Deported mom blasts Jamaican gov’t

Pam (left), a 55-year-old deportee from the United Kingom, hugs an unnamed friend after leaving the Harman Barracks detention centre on Wednesday, February 6. She was the sole woman among a group of 29 deportees.
Pam (left), a 55-year-old deportee from the United Kingom, hugs an unnamed friend after leaving the Harman Barracks detention centre on Wednesday, February 6. She was the sole woman among a group of 29 deportees.

(Jamaica Gleaner) Fifty-five-year-old Pam (last name withheld), the lone female among 29 deported migrants who were processed at Harman Barracks after being sent from the United Kingston on a charter flight to Kingston yesterday, has castigated the Jamaican Government for failing to protect the rights of emigrants.

“The Jamaican authorities don’t really care about us when we are in another country like Britain. They don’t fight for our rights. They feel once we are tagged as criminals, rightfully so in some cases, we must be treated like dogs. We are human beings and Jamaican first,” she said.

Speaking to The Gleaner after walking through the gates to embrace a long-time family friend, who waited more than four hours to see her, she said that having lived in England for 25 years, and being a single mother of five grown children, she had to resort to doing whatever she could to care for her family.

“Even if you committed a minor crime, and you’ve been there like the whole of your adult life, they show you no mercy. You are just taken away like a piece of meat, and our Government here sides with them. Was there a payment for us, or what?” asked Pam.

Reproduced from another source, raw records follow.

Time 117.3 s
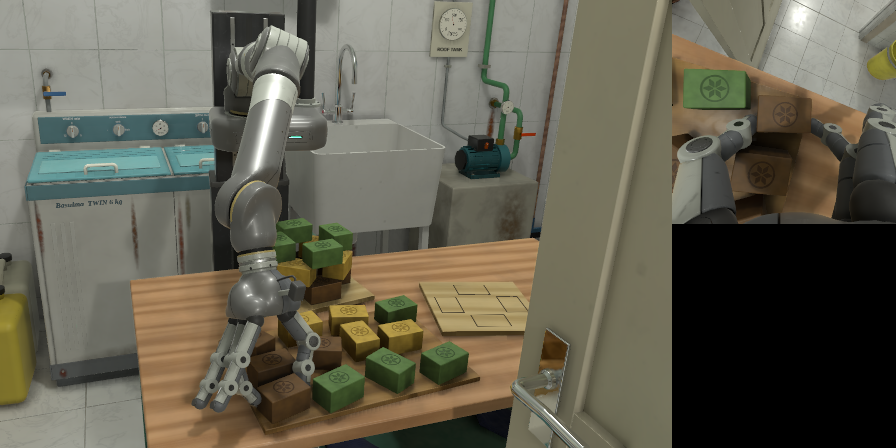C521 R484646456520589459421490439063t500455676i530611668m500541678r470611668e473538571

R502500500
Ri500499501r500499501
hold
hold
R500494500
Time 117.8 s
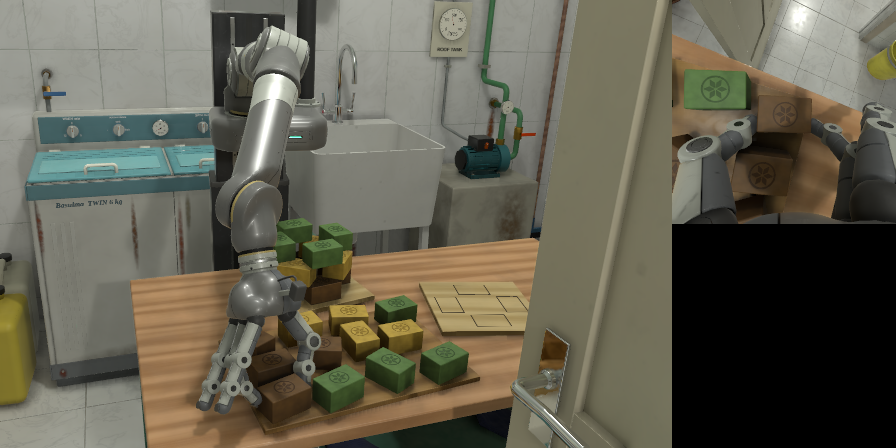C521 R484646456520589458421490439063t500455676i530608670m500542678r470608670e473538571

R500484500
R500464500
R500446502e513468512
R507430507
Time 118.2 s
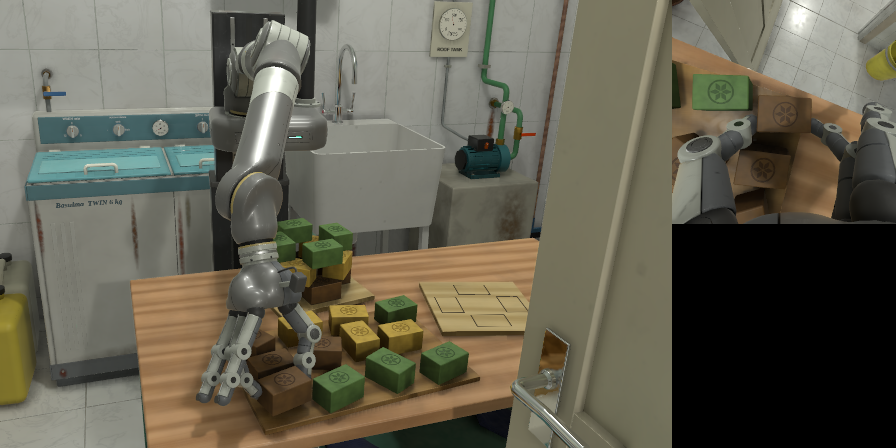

She said that the murder of one of her sons placed her on the British Home Office radar and that attempts at becoming regularised were turned down.

“I left my kids and grandkids at home. They just came in and took me out the house with the kids there looking on. They are left traumatised because of this madness. I don’t know what will come of them now,” she said.

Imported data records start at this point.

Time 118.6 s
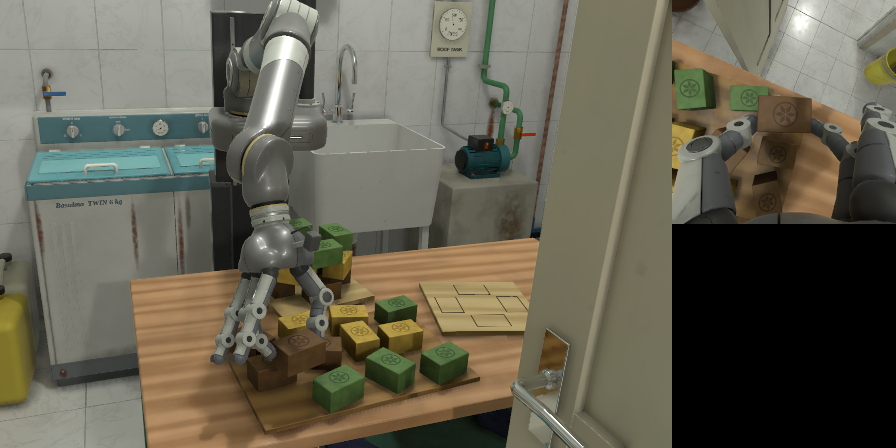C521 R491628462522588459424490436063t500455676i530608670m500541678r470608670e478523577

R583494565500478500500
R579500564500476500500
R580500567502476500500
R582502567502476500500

Pam, who declined to disclose the offence for which she was prosecuted, explained that she was taken to a detention centre at 1 a.m. on Wednesday at a remote location before being transferred to a hangar where they boarded a plane for Jamaica.

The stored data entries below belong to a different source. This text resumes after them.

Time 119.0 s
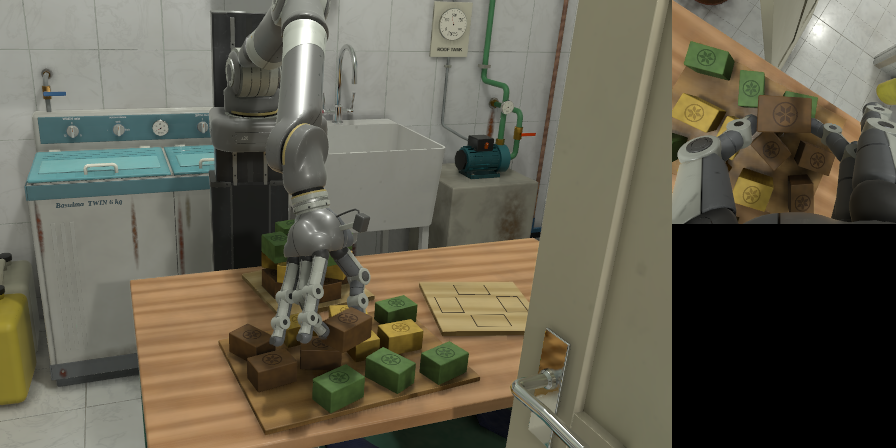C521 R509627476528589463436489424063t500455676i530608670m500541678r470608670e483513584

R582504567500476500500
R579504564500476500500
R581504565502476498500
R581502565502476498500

“My application to stay has not been touched. I was refused, but it is still in the Home Office. I really don’t know how the children will manage there without me,” she lamented.

The Titan Airways charter flight with the 29 confirmed “serious foreign criminals” on board touched down at Norman Manley International Airport in Kingston, after which they were taken under police guard to the processing centre at Harman Barracks.

The criminal convictions of those deported include:

  • 4 convicted of a sex offence, including rape
  • 6 convicted of violent crime, including grievous bodily harm
  • 1 convicted of murder
  • 1 convicted of attempted murder.
  • 14 convicted of drug offences, including supplying Class A drugs.
  • 1 convicted of robbery
  • 3 convicted of firearm and weapons offences
  • 1 convicted of dangerous driving

None of the 29 were from the Windrush Generation, those Caribbean nationals who emigrated to the UK from the 1940s to 1970s.

Seven, including a Birmingham father of five, gained a last-minute reprieve, according to British news agencies.

Oswald Dawkins, president of the National Organisation of Deported Migrants, said that his organisation continues to offer support.

“We offer those who have nowhere to go a little stipend when we can, and, of course, a place to put their heads. But it’s a very tough thing coming here without family support,” Dawkins said.